When perfoming a tblastn search, I often get mutiple HSP per sequence.
It seems the reported score and evalue for the sequence are those of the best HSP, but I could not be sure it is actually the rule used by blast. In particular two discussions confused me :
- https://github.com/davidemms/OrthoFinder/issues/144 -> Where it seems to be indeed the case
- How an alignment with multiple HSPs is evaluated in blastn, blastp? -> Where it seems NOT to be the case.
Has anyone more information about this ?
EDIT
So I have been doing some tests and we can at least stand that this is not the best HSP evalue that is used as sequence evalue. Here is an example :
Sequences producing significant alignments: (Bits) Value
Smik4:1077356-1078572 33.9 0.001
...
>Smik4:1077356-1078572
Length=1216
Score = 31.6 bits (70), Expect(2) = 4e-04, Method: Compositional matrix adjust.
Identities = 18/23 (78%), Positives = 18/23 (78%), Gaps = 2/23 (9%)
Frame = -1
Query 62 SFYMLHF--PITLSILAFQLPLN 82
SFYM F PITLSILAFQLPL
Sbjct 298 SFYMFLFIDPITLSILAFQLPLR 230
Score = 23.5 bits (49), Expect(2) = 4e-04, Method: Compositional matrix adjust.
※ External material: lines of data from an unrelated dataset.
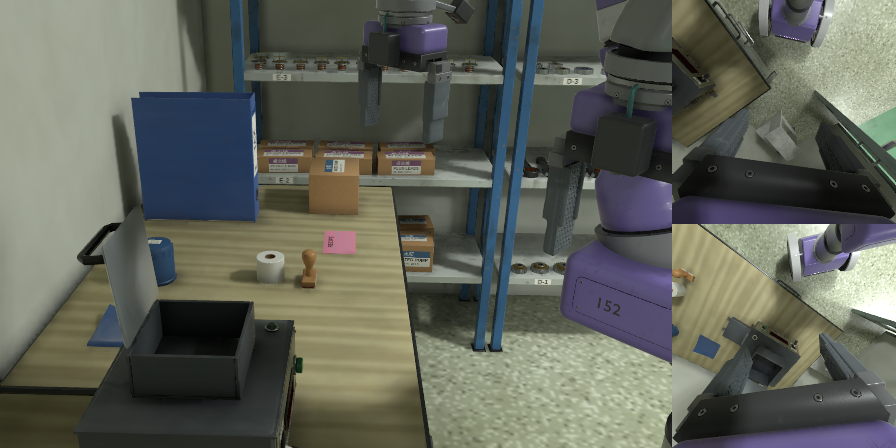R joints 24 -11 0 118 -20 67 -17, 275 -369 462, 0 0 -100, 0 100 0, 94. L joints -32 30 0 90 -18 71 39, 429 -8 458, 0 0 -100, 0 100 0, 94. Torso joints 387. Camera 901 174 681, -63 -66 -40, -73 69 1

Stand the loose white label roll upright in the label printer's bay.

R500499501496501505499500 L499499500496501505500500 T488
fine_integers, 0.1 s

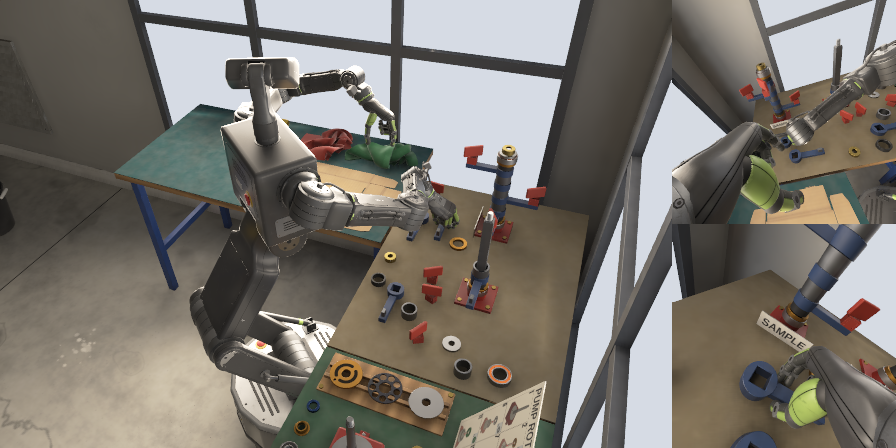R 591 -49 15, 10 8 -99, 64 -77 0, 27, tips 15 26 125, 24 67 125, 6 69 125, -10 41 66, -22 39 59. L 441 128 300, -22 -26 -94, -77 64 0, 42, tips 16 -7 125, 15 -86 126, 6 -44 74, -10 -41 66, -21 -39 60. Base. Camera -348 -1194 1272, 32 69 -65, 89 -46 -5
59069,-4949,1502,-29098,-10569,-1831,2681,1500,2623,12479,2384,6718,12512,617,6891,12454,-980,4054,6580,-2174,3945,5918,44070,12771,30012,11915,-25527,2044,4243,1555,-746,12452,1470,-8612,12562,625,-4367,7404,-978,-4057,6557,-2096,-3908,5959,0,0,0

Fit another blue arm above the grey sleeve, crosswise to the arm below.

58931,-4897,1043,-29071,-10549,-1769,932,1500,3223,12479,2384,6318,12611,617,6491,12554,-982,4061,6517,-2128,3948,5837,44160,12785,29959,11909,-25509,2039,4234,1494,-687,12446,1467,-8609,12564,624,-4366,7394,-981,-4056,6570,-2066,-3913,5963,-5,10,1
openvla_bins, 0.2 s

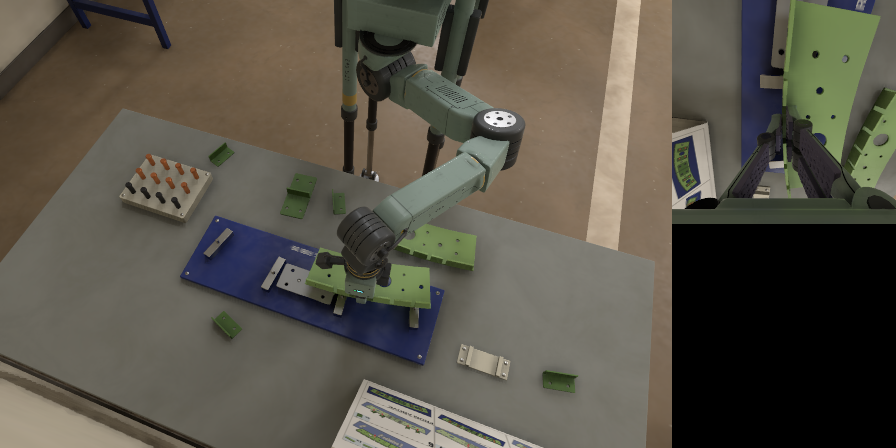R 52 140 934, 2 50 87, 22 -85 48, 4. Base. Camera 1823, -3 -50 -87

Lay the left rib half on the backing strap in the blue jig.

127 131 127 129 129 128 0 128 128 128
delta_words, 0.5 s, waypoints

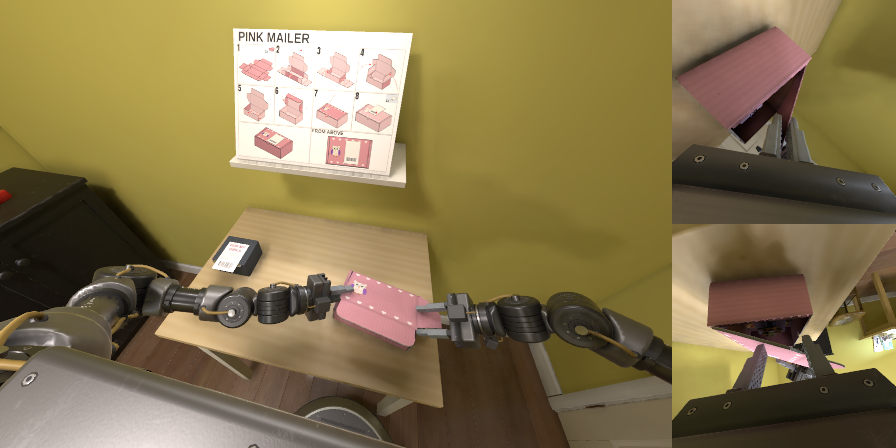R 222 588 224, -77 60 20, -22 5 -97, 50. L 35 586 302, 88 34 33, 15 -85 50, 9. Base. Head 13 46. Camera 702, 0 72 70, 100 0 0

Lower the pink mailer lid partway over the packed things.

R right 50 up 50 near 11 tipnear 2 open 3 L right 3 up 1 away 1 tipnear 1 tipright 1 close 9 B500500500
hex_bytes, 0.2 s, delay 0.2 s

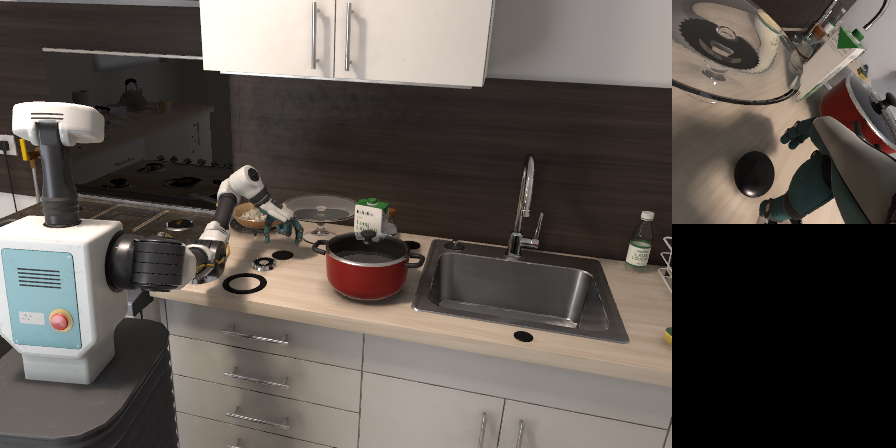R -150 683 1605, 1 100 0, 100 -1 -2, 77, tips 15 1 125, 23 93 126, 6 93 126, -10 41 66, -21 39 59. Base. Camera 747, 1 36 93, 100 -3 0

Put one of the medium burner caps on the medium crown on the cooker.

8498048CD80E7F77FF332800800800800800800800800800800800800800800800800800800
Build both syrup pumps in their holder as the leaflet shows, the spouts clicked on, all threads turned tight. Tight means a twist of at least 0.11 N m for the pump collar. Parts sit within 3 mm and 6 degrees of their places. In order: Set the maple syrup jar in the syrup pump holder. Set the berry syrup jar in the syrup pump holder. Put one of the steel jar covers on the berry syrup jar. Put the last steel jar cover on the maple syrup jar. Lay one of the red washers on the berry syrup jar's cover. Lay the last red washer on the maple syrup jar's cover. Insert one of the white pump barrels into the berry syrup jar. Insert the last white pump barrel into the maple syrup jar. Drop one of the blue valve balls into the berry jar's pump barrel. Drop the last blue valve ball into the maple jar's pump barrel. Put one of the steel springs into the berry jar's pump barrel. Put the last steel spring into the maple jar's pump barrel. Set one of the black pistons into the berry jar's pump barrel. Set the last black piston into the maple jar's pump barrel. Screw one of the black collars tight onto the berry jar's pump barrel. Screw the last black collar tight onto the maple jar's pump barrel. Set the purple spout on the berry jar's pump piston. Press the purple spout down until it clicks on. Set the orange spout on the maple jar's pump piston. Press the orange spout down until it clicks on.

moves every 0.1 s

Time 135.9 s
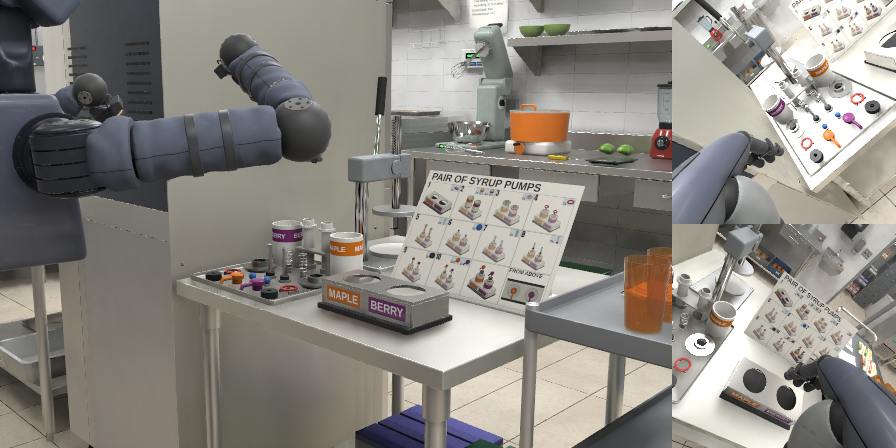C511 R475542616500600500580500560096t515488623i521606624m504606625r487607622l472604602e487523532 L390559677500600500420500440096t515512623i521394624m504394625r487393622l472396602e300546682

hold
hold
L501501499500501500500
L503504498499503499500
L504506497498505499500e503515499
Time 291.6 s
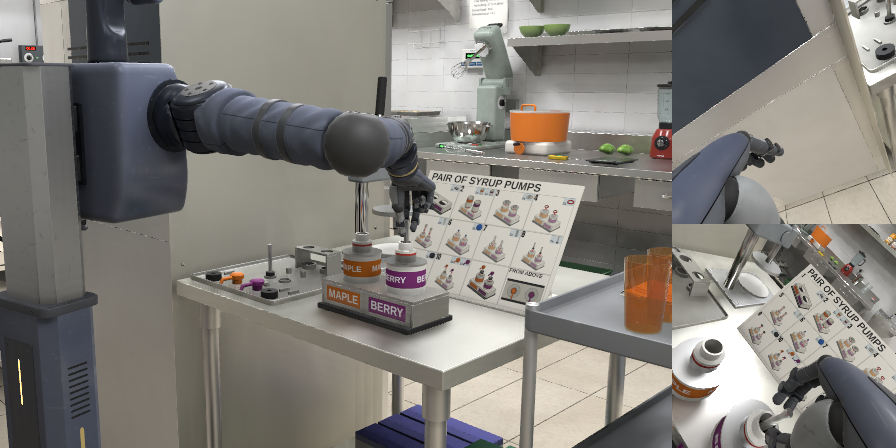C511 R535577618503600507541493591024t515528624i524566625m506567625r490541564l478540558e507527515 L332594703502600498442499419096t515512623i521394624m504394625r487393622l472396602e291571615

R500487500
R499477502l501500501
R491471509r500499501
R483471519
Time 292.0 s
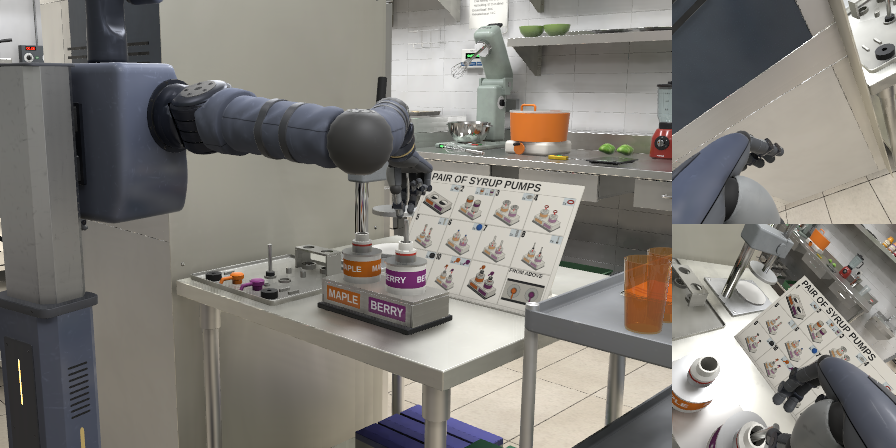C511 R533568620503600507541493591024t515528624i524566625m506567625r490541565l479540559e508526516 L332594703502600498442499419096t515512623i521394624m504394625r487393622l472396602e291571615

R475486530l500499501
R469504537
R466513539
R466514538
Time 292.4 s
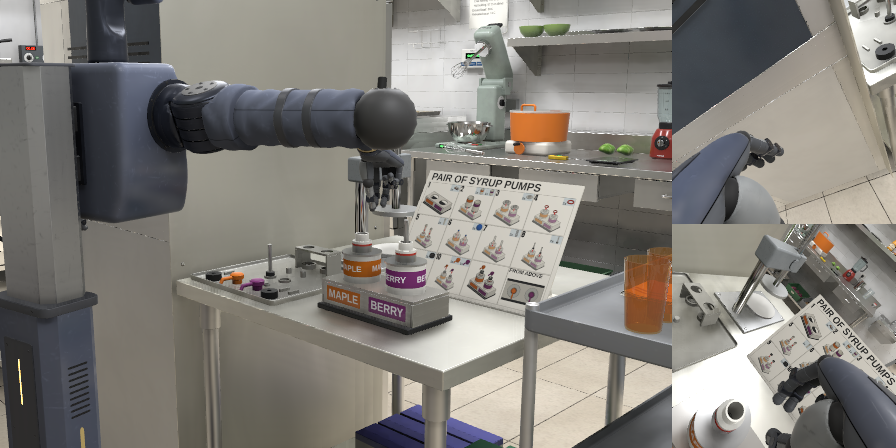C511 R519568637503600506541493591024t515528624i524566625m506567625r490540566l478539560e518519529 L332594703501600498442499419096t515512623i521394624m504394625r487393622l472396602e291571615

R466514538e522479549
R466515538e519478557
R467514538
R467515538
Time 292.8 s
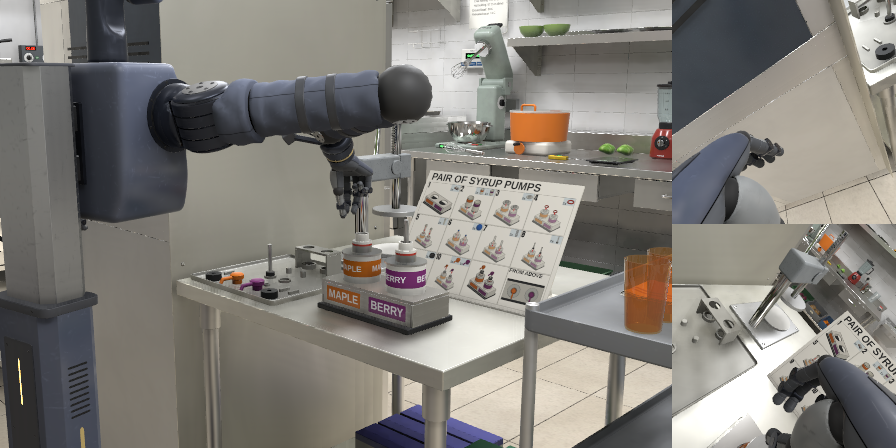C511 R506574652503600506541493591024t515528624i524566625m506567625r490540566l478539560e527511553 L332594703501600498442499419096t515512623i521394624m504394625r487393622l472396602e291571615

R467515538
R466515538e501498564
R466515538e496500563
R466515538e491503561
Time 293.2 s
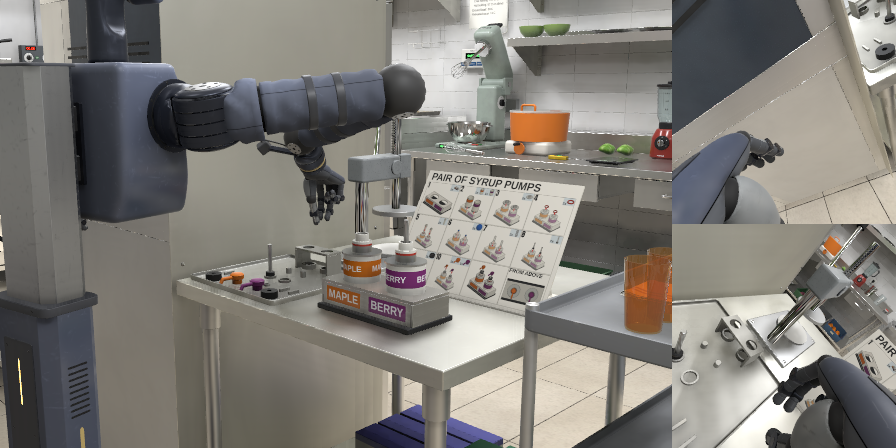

Identities = 10/18 (56%), Positives = 13/18 (72%), Gaps = 0/18 (0%)
Frame = -2
Query 7 LSEVCVNFVIIIGIPLLI 24
LSE+ V F +I+GIP I
Sbjct 459 LSEIIVEFDVIVGIPFFI 406
Score = 33.9 bits (76), Expect = 0.001, Method: Compositional matrix adjust.
Identities = 20/43 (47%), Positives = 26/43 (60%), Gaps = 0/43 (0%)
Frame = -3
Query 51 LHTIILRLFFLSFYMLHFPITLSILAFQLPLNLLTLSQASFHL 93
LH + + + + H+PITLSILAFQLPL +T S HL
Sbjct 782 LHNSVYAFIVILYIVSHYPITLSILAFQLPLISMTASHNLCHL 654
The first two HSP have been grouped for sum statistics (see Expect(2)) and so their evalue is the same and it is better than the third HSP evalue (4e-04 < 0.001).
So here it seems that the HSP with the best best bit score was used for the sequence alignment. I have been perfoming mutliple tests and for now I could not find any case where this rule (keeping the HSP with the best bit score) does not work.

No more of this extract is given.